By Ruby Pratka
Local Journalism Initiative
Bromont mayor Louis Villeneuve summarized the feelings of many Brome-Missisquoi homeowners when he told a December council meeting, “Une année de rôle n’est pas une année drôle” – a property assessment year isn’t a fun year.
Rarely has that been truer than this year, when property values in some municipalities with new roles this year – assessed based on July 2022 market rates and updated in 2023 – more than doubled.
One of those municipalities is West Bolton. Several West Bolton homeowners have contacted the BCN in recent weeks with concerns about their property value rising. One homeowner who preferred not to be named said their property value jumped by 113 per cent since the last assessment, when no previous increase had exceeded 9.1 per cent. A nearby homeowner, Marie-Christine Moulin, said the assessed value of her home had risen by 80 per cent, and an unused adjacent piece of land she owned by 125 per cent. Michelle Chartrand said her property value had risen by 224 per cent.
“The mayor [Denis Vaillancourt] said the assessment role showed an average increase of 84 to 87 per cent,” Moulin said. “How can that have happened in three years?”
In response, West Bolton reduced the residential tax rate from 53 cents per $100 of assessed value to 36 cents and announced it would allow citizens to pay their tax bills in four installments instead of the usual three. “Some [property owners] will end up paying the double [of their previous tax bill] anyway.” (Although Vaillancourt told the BCN in a brief email exchange before the release of the budget that the tax rate would “naturally” have to go down, he did not respond to further requests for comment.)
The MRC Brome-Missisquoi coordinates property value assessments for 16 Brome-Missisquoi municipalities, including West Bolton, and mandates an external firm to do the actual evaluations. Evaluations must be carried out 18 months before the entry into force of a new assessment role – meaning that for West Bolton and other municipalities getting a new role in January 2024, their evaluations are based on property values as they were in July 2022 – near the height of the pandemic-driven bidding war over rural second homes, as Patrick Lafleur, assessment department co-ordinator at the MRC de Brome-Missisquoi, explained. “West Bolton has a special situation – there are places near Brome Lake that have sold for a lot.”
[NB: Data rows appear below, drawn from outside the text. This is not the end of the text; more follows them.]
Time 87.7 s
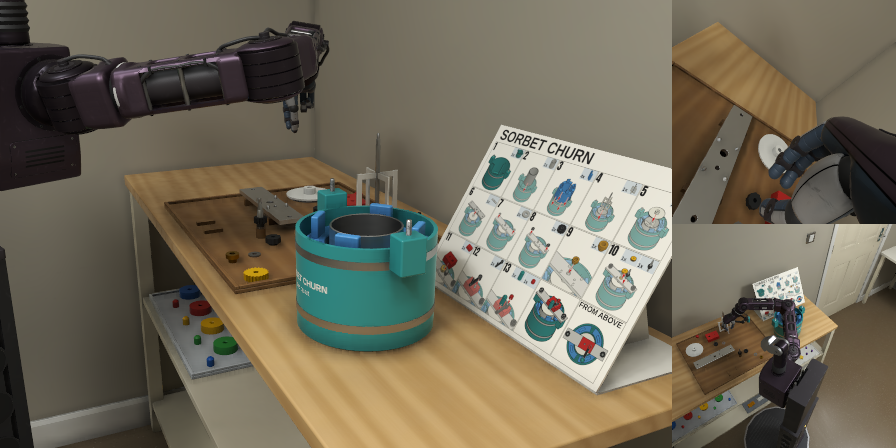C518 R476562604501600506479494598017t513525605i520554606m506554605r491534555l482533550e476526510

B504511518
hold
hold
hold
Marie-Hélène Cadrin is a board member and spokesperson for the Association des évaluateurs municipaux du Québec and an evaluator at J.P. Cadrin, a Sherbrooke-based firm which recently carried out Bromont’s assessment role. She said pandemic-driven demand put “strong market pressure” on the region.
“Inspectors visit the properties and collect data … on the size, the materials, the state of the building, whether there were renovations or a basement added. We analyze recent transactions and sales and apply that to the properties. We ask the question, ‘How much would this house sell for?’”
Lafleur and Cadrin note that homeowners can contest their property value assessment with the MRC. However, several homeowners are skeptical of this process, which they pay for out of pocket – $88.80 for a property which is valued at less than $500,000 and $355.00 for a property valued between $500,000 and $2 million. However, some homeowners are skeptical of that process. “I wrote to the MRC with very specific questions quoting the Ministère des affaires municipales qualitative criterion like access to commodities, risk associated with the land, noise, frontage, topography, dust, wind orientation, etc. They told me to fill a form. I sent another question and they sent me a link to a video which does not address my question at all. The MRC is judge and jury in this situation in which it is making money,” Chartrand said. Moulin said she plans to contest her assessment once she receives her tax bill.
Cadrin and Lafleur rejected any notion that political and economic considerations could affect property evaluations. “A lot of people think we are aiming for the highest value we can get, but as an evaluator, I don’t get any advantage from a higher value,” Cadrin said.
Jimmy Desgagnés, an evaluator with the Fédération québécoise des municipalités, noted that Quebec’s property evaluation system “dates back more than 40 years” and is applied equally to major cities with thousands of transactions per year and towns like West Bolton with only a few hundred total properties, although he said “extreme sales” weren’t factored in.
Moulin, one of the West Bolton homeowners, wondered aloud whether the system was built to respond to months and years of extreme sales. “We’re coming out of an exceptional period, and one day someone will look at that and say ‘What happened here?’ The method they use does not take into account the pandemic, and that’s something they maybe could have done – the current situation makes no sense.